Commonwealth Heritage List
- Official name: Headquarters Building 32, Keswick Barracks
- Type: Listed place (Historic)
- Designated: 22 June 2004
- Reference no.: 105308

= Headquarters Building, Keswick Barracks =

Heritage-listed military building in Adelaide, South Australia

Headquarters Building (Building 32) is a heritage-listed office building at Keswick Barracks, Anzac Highway, Keswick, South Australia, Australia. It was added to the Australian Commonwealth Heritage List on 22 June 2004 and the former Register of the National Estate on 28 September 1982.

== History ==

In 1854, a Militia Act was passed in South Australia, giving the Government the power to call out a force of 2000 volunteers. This early military force was based at the Mounted Police Barracks off Kintore Avenue in Adelaide. A military parade ground was located in the area now occupied by the north and east wings of the South Australian Museum. A permanent military force was authorised in 1878, and in 1884 a force of one officer and 20 men was raised. As early as 1889, the unification of Australia's colonial military forces was suggested. With the Federation of Australia, South Australia's defence force, along with the other colonial defence forces, was taken over by the Commonwealth.

As the development of a Commonwealth public works department took some time, the responsibility for constructing and maintaining Commonwealth Government buildings in South Australia, specifically post offices, customs and defence buildings, was initially given to the South Australian Public Works Department.

In 1912, a contract was let for the construction of a military headquarters at Keswick in South Australia for a cost of 21,990 pounds. Contracts were also let for the Royal Australian Field Artillery Barracks at 14,565 pounds and for stables, gun park, barn, farriers shop, gym, quartermaster's store and sick horse bay for 12,999 pounds. The Headquarters Building was completed in 1913 and was the first substantial Commonwealth building to be constructed in South Australia.

The building served as the headquarters of the 4th Military District during World War I, and was known colloquially as "The Home of the Brass Hats".

In 1940, an additional storey was constructed on the flat roof of the Headquarters Building.
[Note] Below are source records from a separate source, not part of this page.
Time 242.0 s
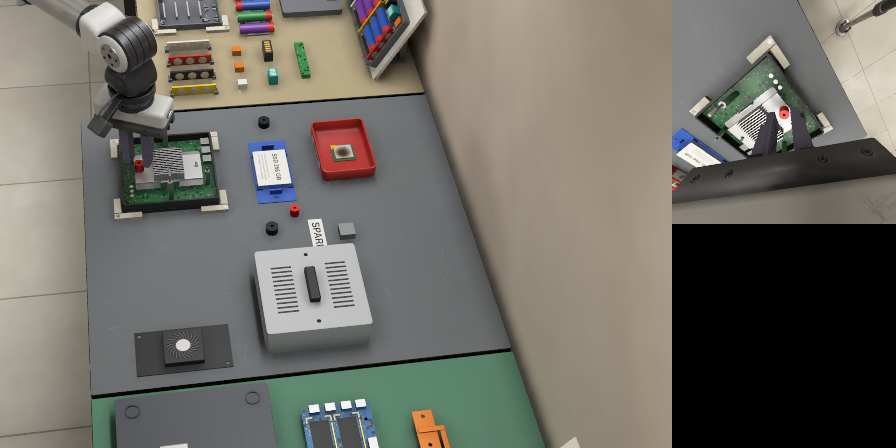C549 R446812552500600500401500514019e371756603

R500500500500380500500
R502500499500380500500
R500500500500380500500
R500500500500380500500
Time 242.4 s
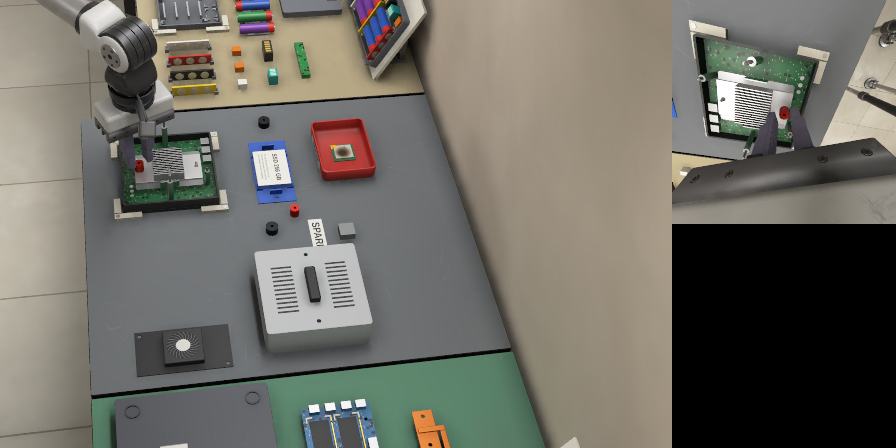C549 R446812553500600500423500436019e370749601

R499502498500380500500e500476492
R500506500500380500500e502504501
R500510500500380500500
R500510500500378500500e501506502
The architect for this work was W. H. Hanal. In 1969 the boiler house and toilet block on the western side of the building were removed. Keswick Barracks continues to be used for defence purposes.

== Description ==

The Headquarters Building is a three-storey brick building in the Federation Academic Classical style is on the northern corner of the Keswick Barracks site. The facade features two large towers, placed at either end of the building, and a central section with a segmental pediment, containing a coat-of-arms. The towers and the central section feature stucco detailing that imitates rustication. A two-storey colonnade runs between the towers and the central section.
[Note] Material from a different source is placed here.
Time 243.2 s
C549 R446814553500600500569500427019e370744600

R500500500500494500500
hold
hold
The building is in good condition. It has been used as a military headquarters since completion and has therefore undergone few alterations. An extra floor was added in 1940, but this reflects the development of the army during WWII, and is therefore of significance. A boiler room and toilet block was removed in 1969. (1992)

== Heritage listing ==

The Headquarters Building, Keswick Barracks, built in 1912-13, is significant as the first substantial Commonwealth building constructed in South Australia. It was built as part of a Commonwealth program to expand defence infrastructure following Federation and it has been used for defence purposes since it was completed. The Headquarters Building is a central building at Keswick Barracks, one of the first significant barracks to be established in Australia after the formation of the Australian Army. Keswick Barracks has remained the headquarters of the Army in South Australia.

The Headquarters Building is important as a good example of an early twentieth-century purpose-built military headquarters. Constructed in the Federation Academic Classical style, the building demonstrates attitudes to the design and planning of military buildings in the Federation period.